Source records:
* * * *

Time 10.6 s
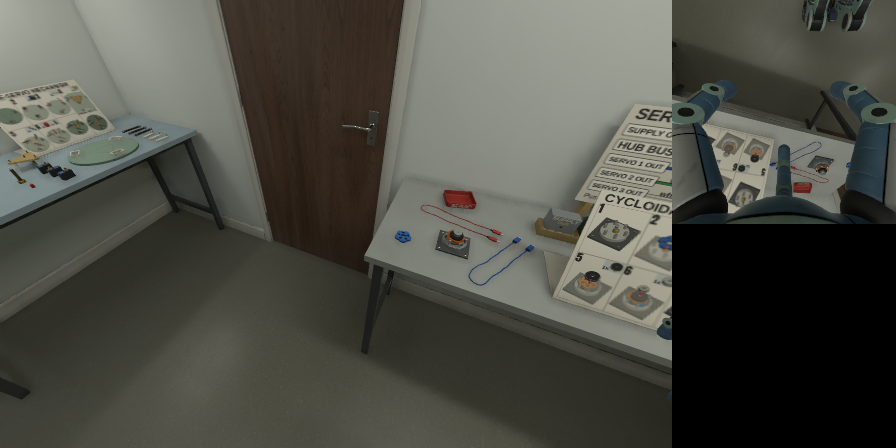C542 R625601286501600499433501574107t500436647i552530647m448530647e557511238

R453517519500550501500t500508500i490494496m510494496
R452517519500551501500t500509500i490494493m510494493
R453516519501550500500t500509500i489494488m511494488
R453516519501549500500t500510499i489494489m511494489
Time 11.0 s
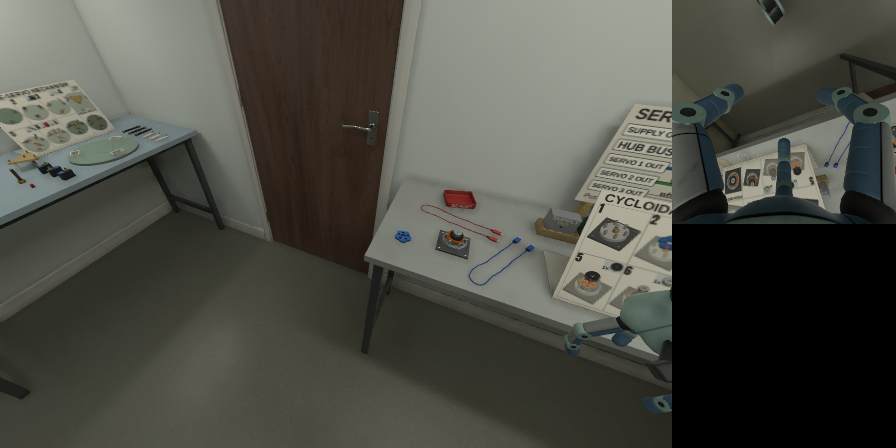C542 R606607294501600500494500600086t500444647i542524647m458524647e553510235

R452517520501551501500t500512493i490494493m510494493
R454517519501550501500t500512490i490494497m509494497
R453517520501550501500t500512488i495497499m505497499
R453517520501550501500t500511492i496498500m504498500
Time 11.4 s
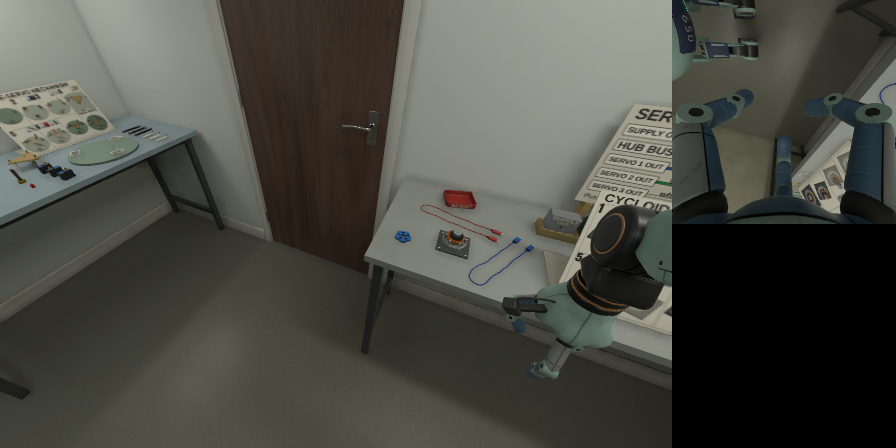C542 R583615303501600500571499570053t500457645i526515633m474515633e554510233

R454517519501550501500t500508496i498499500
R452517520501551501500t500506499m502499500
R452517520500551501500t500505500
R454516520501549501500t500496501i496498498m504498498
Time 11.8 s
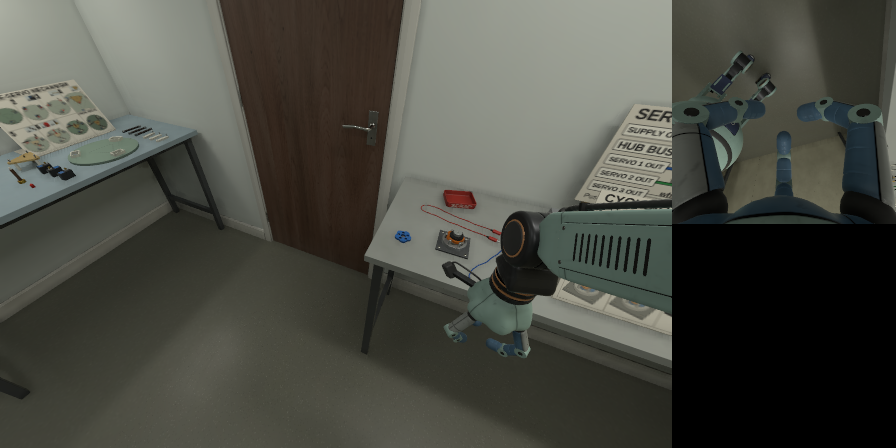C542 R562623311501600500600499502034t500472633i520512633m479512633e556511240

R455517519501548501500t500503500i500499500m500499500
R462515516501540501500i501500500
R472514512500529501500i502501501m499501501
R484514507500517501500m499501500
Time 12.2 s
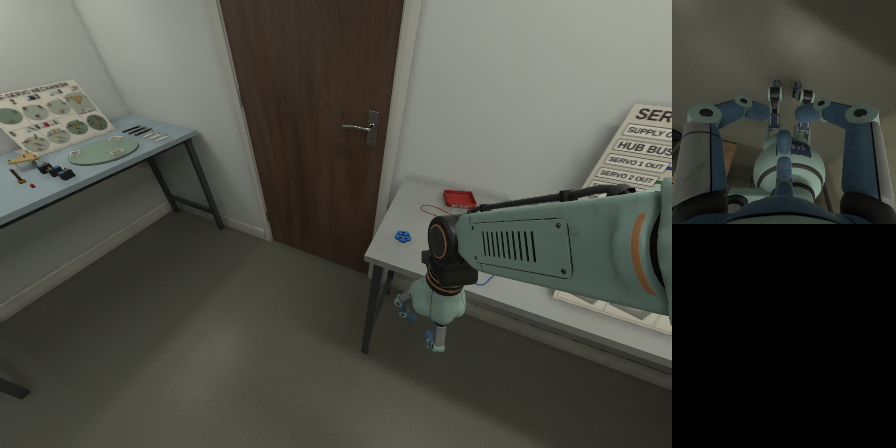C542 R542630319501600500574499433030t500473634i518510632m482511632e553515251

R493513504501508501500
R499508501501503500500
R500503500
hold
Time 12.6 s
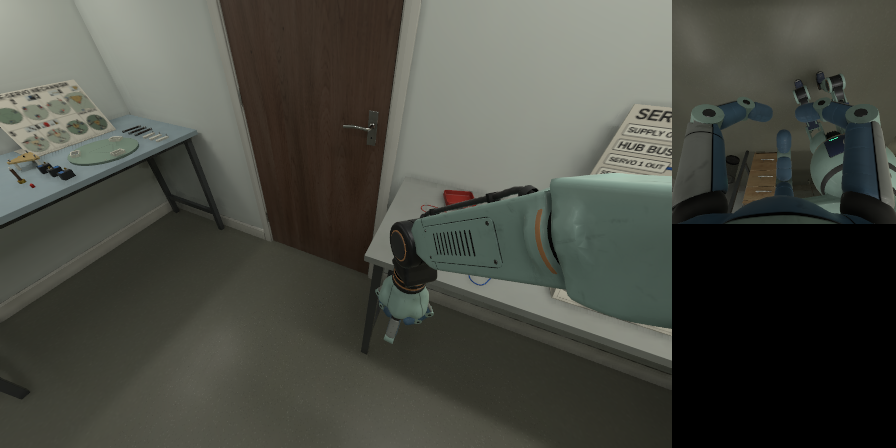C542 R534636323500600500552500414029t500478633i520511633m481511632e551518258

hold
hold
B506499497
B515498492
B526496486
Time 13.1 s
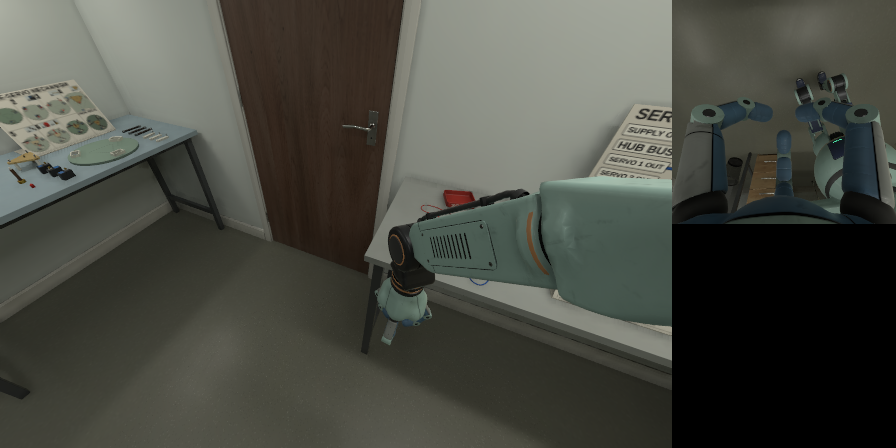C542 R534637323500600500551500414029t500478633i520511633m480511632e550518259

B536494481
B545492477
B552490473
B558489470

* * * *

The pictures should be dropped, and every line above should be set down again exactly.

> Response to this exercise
Time 10.6 s
C542 R625601286501600499433501574107t500436647i552530647m448530647e557511238

R453517519500550501500t500508500i490494496m510494496
R452517519500551501500t500509500i490494493m510494493
R453516519501550500500t500509500i489494488m511494488
R453516519501549500500t500510499i489494489m511494489
Time 11.0 s
C542 R606607294501600500494500600086t500444647i542524647m458524647e553510235

R452517520501551501500t500512493i490494493m510494493
R454517519501550501500t500512490i490494497m509494497
R453517520501550501500t500512488i495497499m505497499
R453517520501550501500t500511492i496498500m504498500
Time 11.4 s
C542 R583615303501600500571499570053t500457645i526515633m474515633e554510233

R454517519501550501500t500508496i498499500
R452517520501551501500t500506499m502499500
R452517520500551501500t500505500
R454516520501549501500t500496501i496498498m504498498
Time 11.8 s
C542 R562623311501600500600499502034t500472633i520512633m479512633e556511240

R455517519501548501500t500503500i500499500m500499500
R462515516501540501500i501500500
R472514512500529501500i502501501m499501501
R484514507500517501500m499501500
Time 12.2 s
C542 R542630319501600500574499433030t500473634i518510632m482511632e553515251

R493513504501508501500
R499508501501503500500
R500503500
hold
Time 12.6 s
C542 R534636323500600500552500414029t500478633i520511633m481511632e551518258

hold
hold
B506499497
B515498492
B526496486
Time 13.1 s
C542 R534637323500600500551500414029t500478633i520511633m480511632e550518259

B536494481
B545492477
B552490473
B558489470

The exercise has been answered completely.